Тут у гостей разгорелись страсти и все своей подчинили власти: даже самый скромный человек был готов совершить на сласти разбойный набег. Вдруг вскочил Абу Зейд, как одержимый, отвращением прочь от стола гонимый. Все закричали:
— Садись на место, смутьян! Не будь Кударом среди самудян[115].
Вскричал Абу Зейд:
— Тем, кто мертвецов из могил поднимает[116], клянусь: пока не уберут эти чаши стеклянные, я на место свое не вернусь…
Чтобы клятвы своей Абу Зейд не нарушил, и компанию не разрушил, распорядились хозяева наши убрать эти чаши. Но мы все время о них вздыхали и вздохи слезами сопровождали. Когда Абу Зейд смог вернуться на место, клятвы не нарушая и запретного не свершая, мы спросили, что на мысль его навело убрать из застолья все стекло.
Он ответил:
— Обо всем, что в нем, доносит оно, а я дал клятву давным-давно сплетников и доносчиков сторониться, с ними рядом не находиться.
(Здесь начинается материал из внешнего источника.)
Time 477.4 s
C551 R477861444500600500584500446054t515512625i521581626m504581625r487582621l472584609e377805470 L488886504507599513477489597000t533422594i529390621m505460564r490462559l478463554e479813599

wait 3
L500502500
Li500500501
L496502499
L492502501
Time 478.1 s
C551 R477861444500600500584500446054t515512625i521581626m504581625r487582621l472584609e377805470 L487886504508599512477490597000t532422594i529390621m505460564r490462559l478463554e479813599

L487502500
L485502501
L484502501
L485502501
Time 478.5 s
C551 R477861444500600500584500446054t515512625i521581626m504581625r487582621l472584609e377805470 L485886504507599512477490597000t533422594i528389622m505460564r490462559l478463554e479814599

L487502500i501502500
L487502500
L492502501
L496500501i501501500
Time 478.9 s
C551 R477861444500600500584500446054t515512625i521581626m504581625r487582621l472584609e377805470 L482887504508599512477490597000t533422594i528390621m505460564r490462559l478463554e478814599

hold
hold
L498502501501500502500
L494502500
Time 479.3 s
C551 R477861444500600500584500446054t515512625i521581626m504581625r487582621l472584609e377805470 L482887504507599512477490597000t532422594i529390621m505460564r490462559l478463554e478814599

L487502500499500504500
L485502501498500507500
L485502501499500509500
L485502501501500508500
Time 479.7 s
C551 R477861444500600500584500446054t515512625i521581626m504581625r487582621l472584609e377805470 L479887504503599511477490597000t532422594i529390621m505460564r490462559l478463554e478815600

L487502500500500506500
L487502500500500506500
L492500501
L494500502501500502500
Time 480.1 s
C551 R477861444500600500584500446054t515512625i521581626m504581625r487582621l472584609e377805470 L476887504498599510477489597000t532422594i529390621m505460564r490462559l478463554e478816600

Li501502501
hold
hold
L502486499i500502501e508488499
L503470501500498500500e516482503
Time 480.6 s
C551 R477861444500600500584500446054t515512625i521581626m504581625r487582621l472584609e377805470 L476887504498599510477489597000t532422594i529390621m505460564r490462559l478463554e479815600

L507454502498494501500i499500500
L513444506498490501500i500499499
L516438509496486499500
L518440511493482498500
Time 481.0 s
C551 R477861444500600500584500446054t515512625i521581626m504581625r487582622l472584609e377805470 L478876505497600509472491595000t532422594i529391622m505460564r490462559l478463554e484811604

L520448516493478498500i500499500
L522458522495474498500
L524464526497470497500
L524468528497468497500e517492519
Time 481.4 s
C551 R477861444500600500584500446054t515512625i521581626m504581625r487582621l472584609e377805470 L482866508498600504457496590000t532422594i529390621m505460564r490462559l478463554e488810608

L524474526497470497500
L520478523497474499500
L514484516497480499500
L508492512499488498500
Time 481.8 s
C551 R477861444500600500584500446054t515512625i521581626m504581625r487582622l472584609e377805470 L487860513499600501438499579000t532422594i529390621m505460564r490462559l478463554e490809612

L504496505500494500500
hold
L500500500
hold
Обратились мы к Абу Зейду снова:
— Скажи, где исток этой клятвы суровой?
И он причину нам разъяснил:
— Один сосед со мной рядом жил. На словах был любезен и мягок он, но таился в сердце его скорпион. Была его речь, словно мед, следка, а душа его, словно яд, горька. Ведь нередко бывает: на отбросах густая трава вырастает, а что под нею — никто не знает. И с этим соседом я часто вступал в беседу. Он приятно мне улыбался, и я, как с приятелем, с ним общался. Он лучшим другом меня называл, и я, как с другом, с ним пировал. Я ему душу открывал, а он обманом меня обвивал. Я как соседу ему угождал, а он, словно коршун, моей оплошности ждал. Я смотрел на него ласковым взглядом, а он, как змея, был полон яда. Я был рад с ним хлеб и соль разделить и чашу ему до краев налить — и не знал, что покажет мне испытанье: он из тех, с кем не горько навек расставанье!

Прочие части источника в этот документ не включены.